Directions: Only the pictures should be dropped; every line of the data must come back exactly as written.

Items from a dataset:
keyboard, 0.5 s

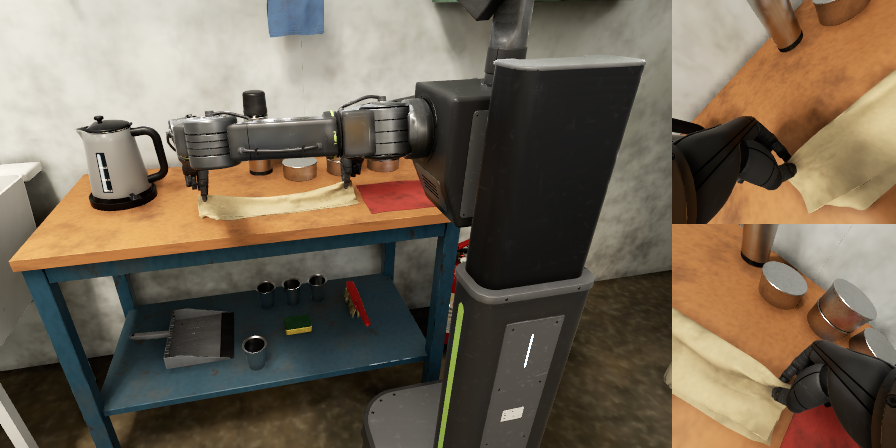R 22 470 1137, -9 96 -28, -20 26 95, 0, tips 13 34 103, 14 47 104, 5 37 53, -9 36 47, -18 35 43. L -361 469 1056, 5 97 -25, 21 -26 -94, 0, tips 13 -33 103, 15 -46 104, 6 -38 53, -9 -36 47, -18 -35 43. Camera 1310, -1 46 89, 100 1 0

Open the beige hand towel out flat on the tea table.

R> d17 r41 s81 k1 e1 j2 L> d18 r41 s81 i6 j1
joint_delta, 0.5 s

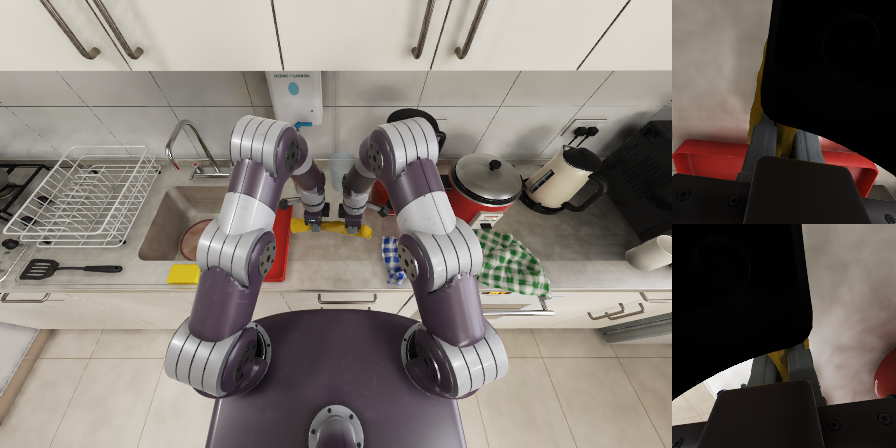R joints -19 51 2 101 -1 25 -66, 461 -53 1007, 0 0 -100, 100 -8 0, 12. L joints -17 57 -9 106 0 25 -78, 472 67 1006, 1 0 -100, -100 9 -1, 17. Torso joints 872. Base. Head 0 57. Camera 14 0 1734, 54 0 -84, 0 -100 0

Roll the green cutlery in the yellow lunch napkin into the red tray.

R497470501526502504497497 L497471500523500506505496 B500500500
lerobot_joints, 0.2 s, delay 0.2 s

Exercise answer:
keyboard, 0.5 s

R 22 470 1137, -9 96 -28, -20 26 95, 0, tips 13 34 103, 14 47 104, 5 37 53, -9 36 47, -18 35 43. L -361 469 1056, 5 97 -25, 21 -26 -94, 0, tips 13 -33 103, 15 -46 104, 6 -38 53, -9 -36 47, -18 -35 43. Camera 1310, -1 46 89, 100 1 0

Open the beige hand towel out flat on the tea table.

R> d17 r41 s81 k1 e1 j2 L> d18 r41 s81 i6 j1
joint_delta, 0.5 s

R joints -19 51 2 101 -1 25 -66, 461 -53 1007, 0 0 -100, 100 -8 0, 12. L joints -17 57 -9 106 0 25 -78, 472 67 1006, 1 0 -100, -100 9 -1, 17. Torso joints 872. Base. Head 0 57. Camera 14 0 1734, 54 0 -84, 0 -100 0

Roll the green cutlery in the yellow lunch napkin into the red tray.

R497470501526502504497497 L497471500523500506505496 B500500500
lerobot_joints, 0.2 s, delay 0.2 s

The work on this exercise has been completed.